Fine effort, from Trump hello to fond Lundquist farewell
Army West Point, Navy and CBS delivered an outstanding afternoon of college football Saturday.
The two teams battled back and forth with Army pulling out a 21-17 win to end a 14-year losing streak against the Naval Academy.
Meanwhile, the stands at M&T Bank Stadium were filled with so much spirit from the midshipmen and cadets that it felt like the TV screen was going explode throughout most of the game. It was a joy just to behold such energy and enthusiasm in this otherwise sour time in American life.
And CBS Sports went all-out to deliver as much of that spectacle and add a bit of its own emotion as anyone has a right to expect of any TV sports operation.
I know the third-quarter interview in the booth with President-elect Donald Trump was a little loopy at points, with analyst Gary Danielson trying to be funny in suggesting that Trump appoint play-byplay announcer Verne Lundquist ambassador to Sweden. But, really, what do you expect of an interview with a politician at a football game, especially when you have someone like Trump who takes the microphone in his hand and totally controls the conversation?
This was easy pickings for this media master. He has owned better interviewers than Danielson and Lundquist. And these two sportscasters had to deal with him while announcing and analyzing the game that was being played on the field.
On the plus side, CBS started strong with its pregame show, 30 minutes before kickoff. Viewers were offered a prescient feature on Army quarterback Ahmad Bradshaw, exploring his roots and what he overcame to wind up at the helm of the Black Knights’ attack. If he wasn’t the player of the game, he certainly was the man responsible for the play of the game with his touchdown that put Army up by four points after Navy had come back from being down 14-0 at halftime.
But the real power of the pregame show was a report that looked back at the 2001 game after the attack on the World Trade Center. It focused on graduates who had played in the game, graduated and went on to serve and die in combat.
It was impossible not to be moved by the words of a surviving wife and father — and to see how much this rivalry means to their lives and memories of those who served and died. What a wise and winning piece of pregame sports journalism.
There was also extra emotion in the booth, because it was the last game for Lundquist after 17 years of calling college football. I was glad to see that he got to exit with a game drenched in emotion.
It was a typical Lundquist call — steady, easygoing, occasionally whimsical and never-ever self-serving or hot-dog. I thought his parting words to viewers after the game were also in keeping with his straightforward, unadorned style of broadcasting.
Danielson hit a nice tone in his goodbyes to Lundquist as well. And he was mostly on the money in his analysis. All day, he was saying in these option offenses, it’s mostly about the quarterbacks. “You can’t hide the quarterback,” he said. Bradshaw closed the deal for Army and carried the day. But much of the drama was the down (in the first half ) and up (in the second half ) performance of Zach Abey, Navy’s sophomore quarterback from Archbishop Spalding.

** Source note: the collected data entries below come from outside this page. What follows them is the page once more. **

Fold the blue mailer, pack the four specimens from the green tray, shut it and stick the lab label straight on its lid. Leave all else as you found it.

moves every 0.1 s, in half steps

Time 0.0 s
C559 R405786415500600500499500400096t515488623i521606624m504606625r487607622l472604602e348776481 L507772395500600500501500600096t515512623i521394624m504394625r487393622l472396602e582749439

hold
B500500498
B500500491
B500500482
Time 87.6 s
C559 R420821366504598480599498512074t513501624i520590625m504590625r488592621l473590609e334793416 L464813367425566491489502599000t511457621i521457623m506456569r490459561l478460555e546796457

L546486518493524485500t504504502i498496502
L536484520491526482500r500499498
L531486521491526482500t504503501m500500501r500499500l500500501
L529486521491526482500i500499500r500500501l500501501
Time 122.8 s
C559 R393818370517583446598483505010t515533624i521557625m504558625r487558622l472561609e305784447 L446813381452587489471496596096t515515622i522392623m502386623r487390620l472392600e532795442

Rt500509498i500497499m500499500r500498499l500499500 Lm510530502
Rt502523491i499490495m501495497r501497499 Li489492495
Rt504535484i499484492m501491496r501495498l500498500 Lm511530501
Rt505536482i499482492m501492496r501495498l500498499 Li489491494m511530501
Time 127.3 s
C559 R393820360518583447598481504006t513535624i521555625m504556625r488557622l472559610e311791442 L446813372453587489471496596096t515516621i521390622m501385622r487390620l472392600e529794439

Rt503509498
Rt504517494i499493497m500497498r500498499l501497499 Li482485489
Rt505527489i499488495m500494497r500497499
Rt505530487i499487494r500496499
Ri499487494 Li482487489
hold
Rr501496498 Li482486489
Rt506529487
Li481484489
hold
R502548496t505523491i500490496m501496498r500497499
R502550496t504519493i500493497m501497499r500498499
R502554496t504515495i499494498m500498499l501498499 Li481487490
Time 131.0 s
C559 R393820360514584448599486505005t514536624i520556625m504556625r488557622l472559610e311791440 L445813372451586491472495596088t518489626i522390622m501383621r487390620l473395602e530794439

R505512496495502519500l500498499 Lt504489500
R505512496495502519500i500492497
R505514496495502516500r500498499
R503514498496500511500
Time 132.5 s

Even though Danielson’s overall analysis was impressive, he did make a sloppy mistake in trying to offer viewers what he thought was inside information.
With 9:19 left in the third quarter, he told viewers that his former teammate Stan White, now part of the Ravens broadcast team and an area high school coach, texted him to say that Abey was the best quarterback he had seen in 19 years of coaching at “Gilmore” in Baltimore. Based on that, White was predicting a big second half for Abey, Danielson told viewers.
White, as local high school sports fans know, coached at Gilman, not Gilmore. Maybe Danielson was thinking of Lorelai and Rory and the “Gilmore Girls” revival on Netflix.
Whatever, it was a careless mistake, and needlessly detracted from an otherwise strong day by Danielson. And give the former quarterback some extra points for riding shotgun on Lundquist’s emotionladen final college football telecast, with generosity and class.